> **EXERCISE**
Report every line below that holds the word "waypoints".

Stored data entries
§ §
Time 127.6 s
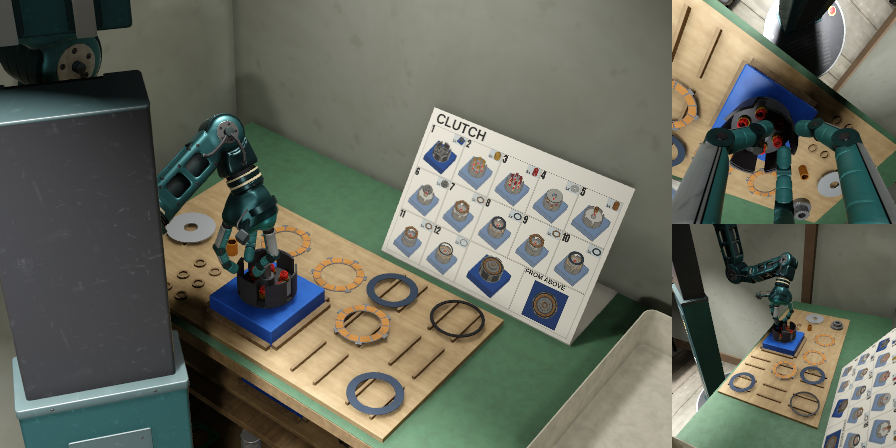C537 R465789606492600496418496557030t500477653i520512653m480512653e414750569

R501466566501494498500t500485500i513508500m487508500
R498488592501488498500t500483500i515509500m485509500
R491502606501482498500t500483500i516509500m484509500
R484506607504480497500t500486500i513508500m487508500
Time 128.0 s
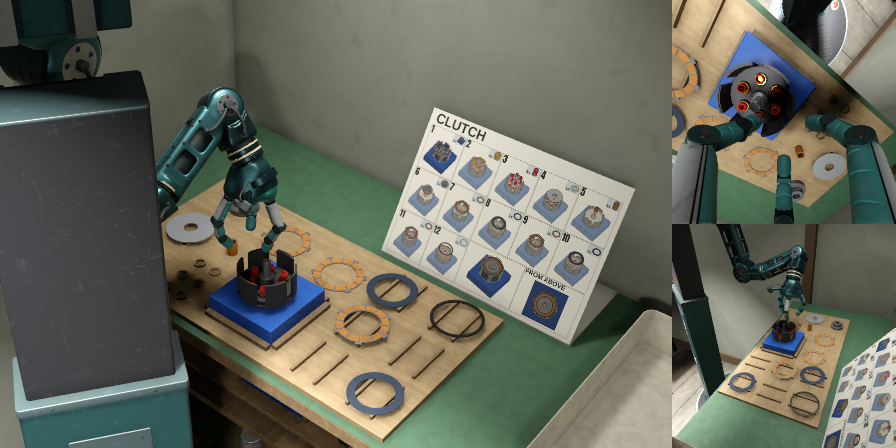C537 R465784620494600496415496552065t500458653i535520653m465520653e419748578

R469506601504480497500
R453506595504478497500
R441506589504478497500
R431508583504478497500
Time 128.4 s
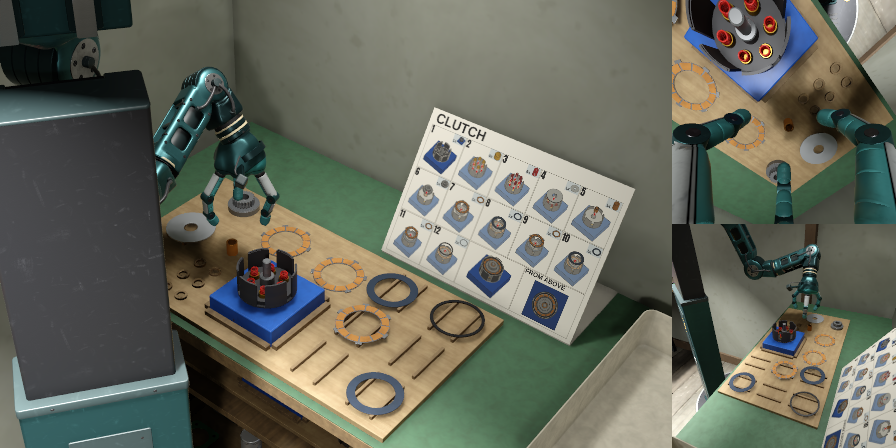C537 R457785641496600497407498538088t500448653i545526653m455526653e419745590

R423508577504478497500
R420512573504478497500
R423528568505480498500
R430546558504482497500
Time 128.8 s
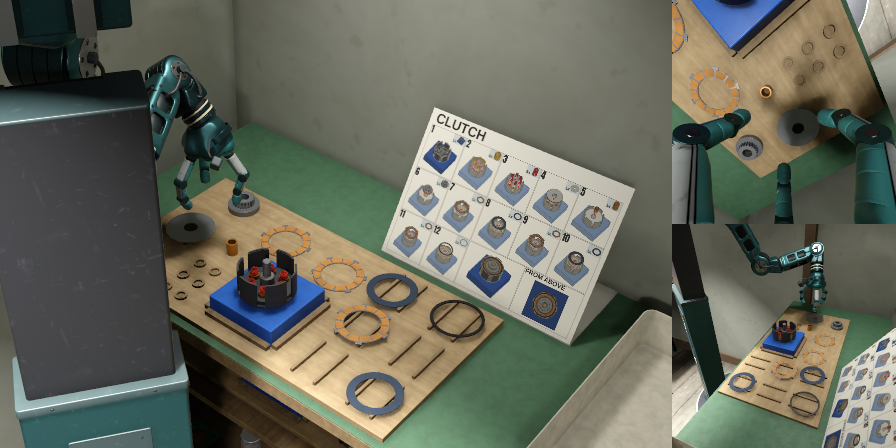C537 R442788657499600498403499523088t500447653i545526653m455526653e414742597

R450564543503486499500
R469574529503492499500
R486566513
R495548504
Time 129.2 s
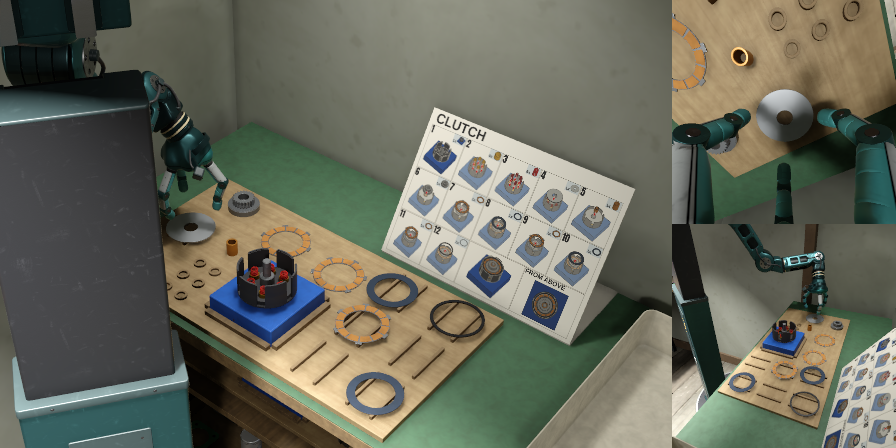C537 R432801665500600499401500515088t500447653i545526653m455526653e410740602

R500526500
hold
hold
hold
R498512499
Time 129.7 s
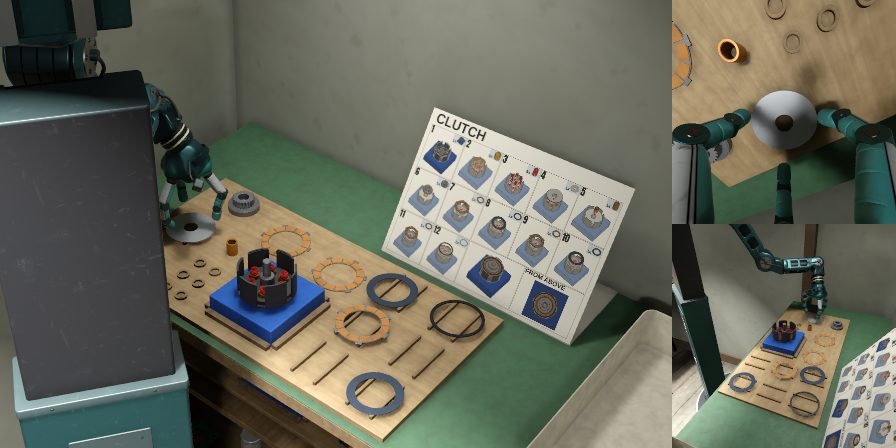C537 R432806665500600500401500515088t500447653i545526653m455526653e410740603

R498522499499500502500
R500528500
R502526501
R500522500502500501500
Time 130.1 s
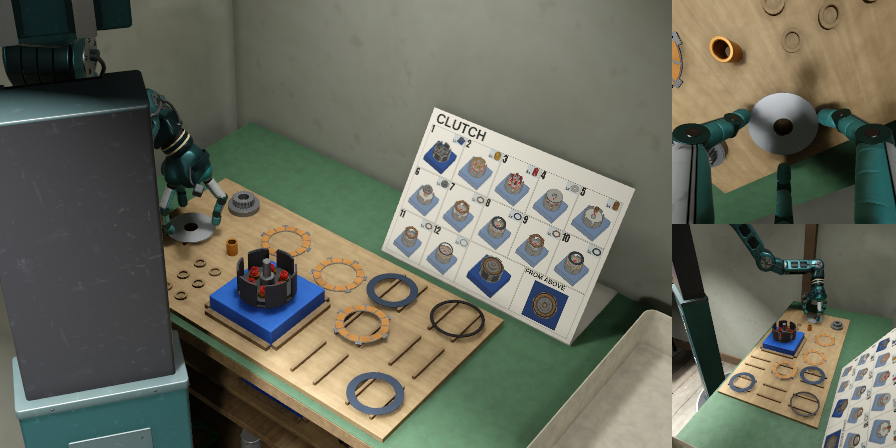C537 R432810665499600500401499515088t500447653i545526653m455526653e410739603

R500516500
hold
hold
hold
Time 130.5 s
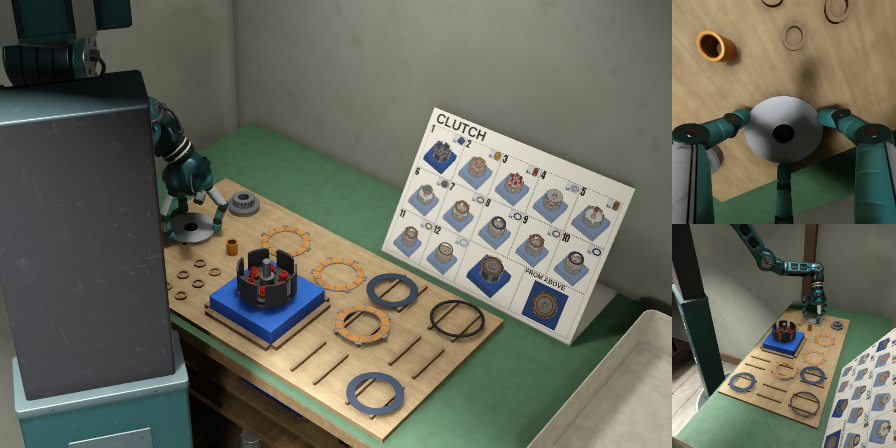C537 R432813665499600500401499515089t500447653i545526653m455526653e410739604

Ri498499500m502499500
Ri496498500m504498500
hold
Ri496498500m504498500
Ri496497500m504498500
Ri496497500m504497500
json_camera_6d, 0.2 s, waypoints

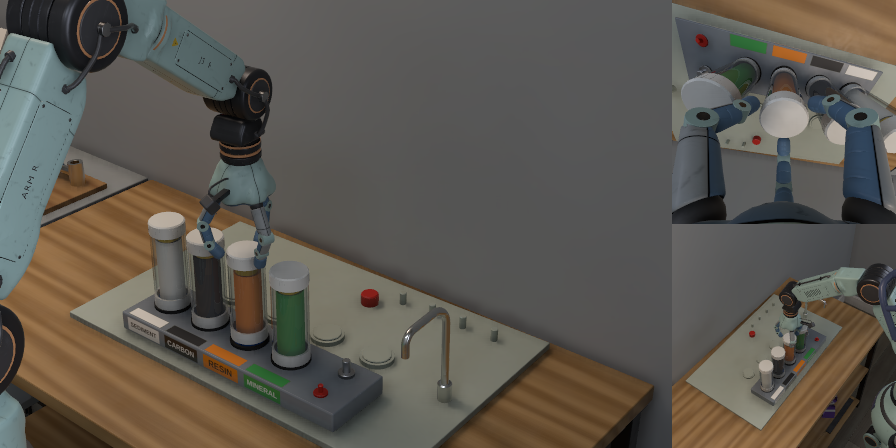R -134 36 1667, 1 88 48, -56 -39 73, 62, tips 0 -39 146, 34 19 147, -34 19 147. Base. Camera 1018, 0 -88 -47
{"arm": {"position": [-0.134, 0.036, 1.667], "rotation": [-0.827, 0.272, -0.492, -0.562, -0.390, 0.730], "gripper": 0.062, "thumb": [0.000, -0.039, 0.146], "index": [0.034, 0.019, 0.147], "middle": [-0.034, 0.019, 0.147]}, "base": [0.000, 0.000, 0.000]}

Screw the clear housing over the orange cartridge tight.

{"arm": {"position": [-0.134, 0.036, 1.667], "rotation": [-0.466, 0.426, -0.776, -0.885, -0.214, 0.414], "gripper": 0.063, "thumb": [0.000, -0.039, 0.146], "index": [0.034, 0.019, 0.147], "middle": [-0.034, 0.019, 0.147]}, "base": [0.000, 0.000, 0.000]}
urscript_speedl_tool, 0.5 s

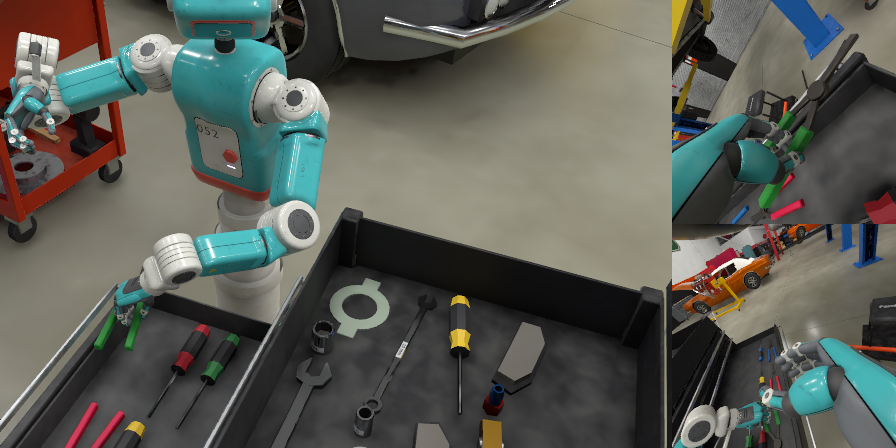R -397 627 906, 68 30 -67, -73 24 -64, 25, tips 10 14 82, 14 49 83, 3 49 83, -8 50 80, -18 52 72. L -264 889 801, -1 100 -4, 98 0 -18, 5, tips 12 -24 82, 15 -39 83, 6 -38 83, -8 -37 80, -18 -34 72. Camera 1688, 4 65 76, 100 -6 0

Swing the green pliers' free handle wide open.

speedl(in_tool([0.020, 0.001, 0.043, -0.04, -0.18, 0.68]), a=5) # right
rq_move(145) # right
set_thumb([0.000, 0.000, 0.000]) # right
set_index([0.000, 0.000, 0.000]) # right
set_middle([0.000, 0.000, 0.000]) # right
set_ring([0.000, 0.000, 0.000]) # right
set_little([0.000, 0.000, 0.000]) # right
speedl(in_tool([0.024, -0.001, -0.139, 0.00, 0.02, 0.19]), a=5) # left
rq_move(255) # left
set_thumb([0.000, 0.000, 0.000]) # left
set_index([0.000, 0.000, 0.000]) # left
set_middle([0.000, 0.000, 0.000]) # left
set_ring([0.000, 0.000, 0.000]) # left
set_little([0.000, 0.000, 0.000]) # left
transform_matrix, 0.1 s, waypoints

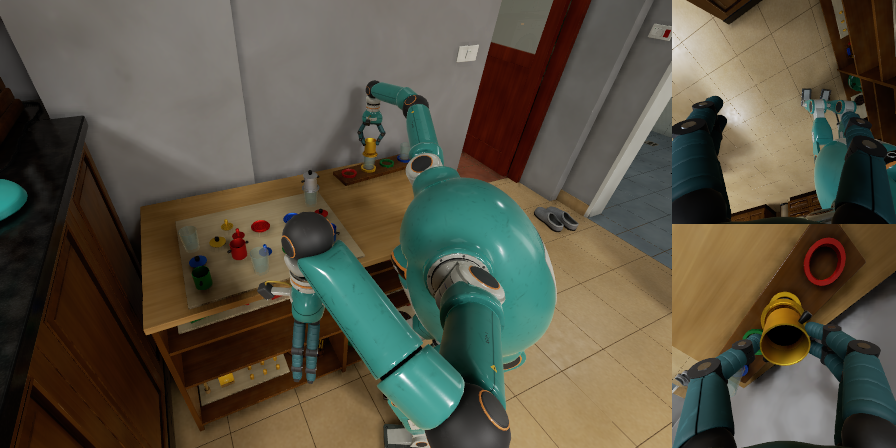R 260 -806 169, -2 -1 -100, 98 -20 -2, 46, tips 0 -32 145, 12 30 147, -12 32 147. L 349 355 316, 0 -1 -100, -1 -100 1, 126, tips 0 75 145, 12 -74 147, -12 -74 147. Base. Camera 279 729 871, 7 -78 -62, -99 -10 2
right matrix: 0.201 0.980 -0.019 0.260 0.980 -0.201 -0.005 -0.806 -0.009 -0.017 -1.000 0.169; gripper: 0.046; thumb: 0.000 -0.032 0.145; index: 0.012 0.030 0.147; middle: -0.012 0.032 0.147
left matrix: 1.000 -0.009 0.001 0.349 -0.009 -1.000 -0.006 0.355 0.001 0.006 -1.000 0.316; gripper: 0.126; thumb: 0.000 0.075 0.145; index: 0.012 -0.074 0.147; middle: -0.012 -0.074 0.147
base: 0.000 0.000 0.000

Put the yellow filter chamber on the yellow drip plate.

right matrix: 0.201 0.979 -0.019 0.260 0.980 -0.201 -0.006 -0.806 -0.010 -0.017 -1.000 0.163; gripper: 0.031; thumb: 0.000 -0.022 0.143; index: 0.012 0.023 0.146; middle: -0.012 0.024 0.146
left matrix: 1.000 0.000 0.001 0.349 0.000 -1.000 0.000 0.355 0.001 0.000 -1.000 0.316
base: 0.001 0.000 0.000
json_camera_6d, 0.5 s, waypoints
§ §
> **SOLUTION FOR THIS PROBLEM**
json_camera_6d, 0.2 s, waypoints
transform_matrix, 0.1 s, waypoints
json_camera_6d, 0.5 s, waypoints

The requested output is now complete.